This Lisp code is slightly unusual, since it uses read-time evaluation. #.expr means that the expression will be evaluated only once, during read-time.
In this case a clever compiler might have guessed that the character code of a given character is known and could have removed the computation of character codes from the DO loop. The author of that code chose to do that by evaluating the expressions before the compiler sees it.
The source looks like this:
(do ((i #.(char-code #\a) (1+ i)))
((> i #.(char-code #\z)))
...)
When Lisp reads in the s-expression, we get this new code as the result (assuming a usual encoding of characters):
(do ((i 97 (1+ i)))
((> i 122))
...)
So that's a loop which counts the variable i up from 97 to 122.
Lisp codes are written as S-Expression. In a typical S-Expression sytax, the first element of any S-expression is treated as operator and the rest as operand. Operands can either be an atom or another S-expression. Please note, an atom is a single data object. Keeping this in mind
char-code
(char-code #\a) - returns the ascii representation of a character here its 'a'.
The do syntax looks similar to the below
(do ((var1 init1 step1)
(var2 init2 step2)
...)
(end-test result)
statement1
...)
So in your example
(do ((i #.(char-code #\a) (1+ i)))
((> i #.(char-code #\z)))
)
The first s-expression operand of do is the loop initialization, the second s-expression operand is the end-test.
So this means you are simply iterating over 'a' through 'z' incrementing i by 1.
In C++ (Not sure your other language comfort level, you can write
for(i='a';i<='z';i++);
the trick with the code you show is in poor form. i know this because i do it all
the time. the code makes an assumtion that the compiler will know the current fixnum
for each character. #.(char-code #\a) eq [(or maybe eql if you are so inclided) unsigned small integer or unsigned 8 bit character with a return value of a positive fixnum].
The # is a reader macro (I'm fairly sure you know this :). Using two reader macros is
not a great idea but it is fast when the compiler knows the datatype.
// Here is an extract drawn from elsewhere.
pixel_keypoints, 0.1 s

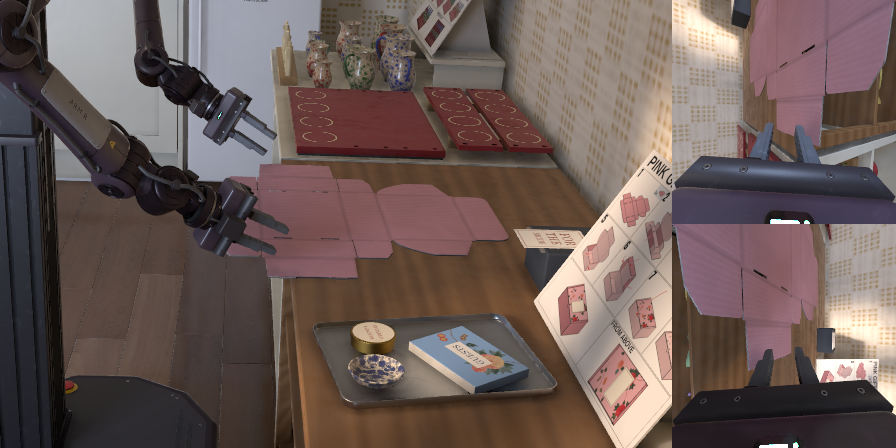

I have another example. Need to search for ascii in a binary stream:
(defmacro code-char= (byte1 byte2)
(flet ((maybe-char-code (x) (if characterp x) (char-code x) x)))
`(the fixnum (= (the fixnum ,(maybe-char-code byte1)
(the fixnum ,(maybe-char-code byte2)))))
))
Declaring the return type in sbcl will probably insult the complier, but I leave it as a sanity check (4 me not u).
(code-char= #\$ #x36)
=>
t
. At least I think so. But somehow I think you might know your way around some macros ... Hmmmm... I should turn on the machine...
If you're seriously interested, there is some assembler for the 286 (8/16 bit dos assembler) that you can use a jump table. It works fast for the PC , I'd have to look it up...